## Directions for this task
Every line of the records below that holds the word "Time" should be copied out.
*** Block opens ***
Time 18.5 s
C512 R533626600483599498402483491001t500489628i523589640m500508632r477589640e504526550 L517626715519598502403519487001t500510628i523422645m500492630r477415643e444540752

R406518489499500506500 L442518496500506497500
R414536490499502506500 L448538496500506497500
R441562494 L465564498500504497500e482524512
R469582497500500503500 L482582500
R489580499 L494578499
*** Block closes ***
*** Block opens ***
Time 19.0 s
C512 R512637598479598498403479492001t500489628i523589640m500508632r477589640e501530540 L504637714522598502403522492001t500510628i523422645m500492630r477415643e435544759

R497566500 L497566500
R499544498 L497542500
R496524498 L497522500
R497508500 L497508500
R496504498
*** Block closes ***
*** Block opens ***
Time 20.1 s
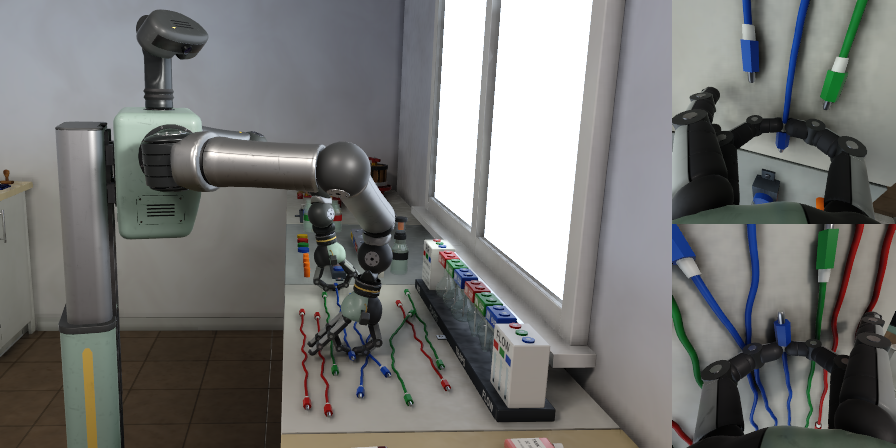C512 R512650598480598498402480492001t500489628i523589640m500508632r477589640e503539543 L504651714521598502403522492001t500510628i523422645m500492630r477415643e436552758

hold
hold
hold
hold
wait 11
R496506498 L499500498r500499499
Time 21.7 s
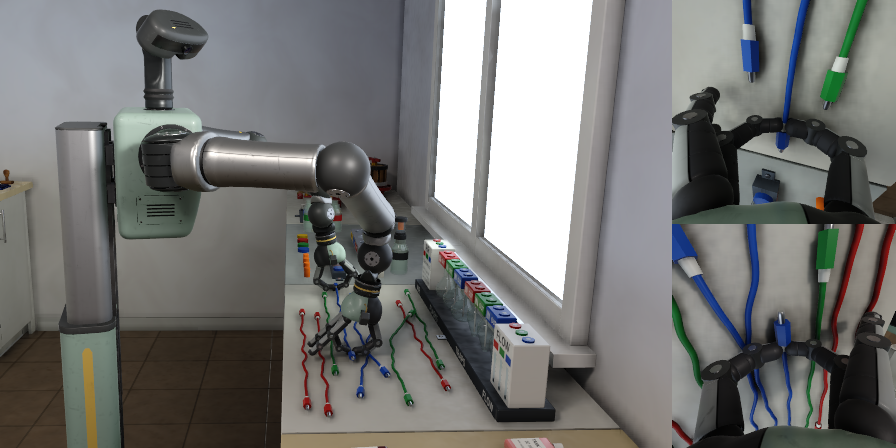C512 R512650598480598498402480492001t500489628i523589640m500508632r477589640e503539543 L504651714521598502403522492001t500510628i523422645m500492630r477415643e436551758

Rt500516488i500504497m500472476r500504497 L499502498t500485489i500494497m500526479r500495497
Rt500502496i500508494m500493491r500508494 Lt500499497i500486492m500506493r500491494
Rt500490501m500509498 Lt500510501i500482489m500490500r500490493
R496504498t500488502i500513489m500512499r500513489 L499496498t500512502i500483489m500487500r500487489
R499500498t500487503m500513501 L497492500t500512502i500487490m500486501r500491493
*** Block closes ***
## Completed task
Time 18.5 s
Time 19.0 s
Time 20.1 s
Time 21.7 s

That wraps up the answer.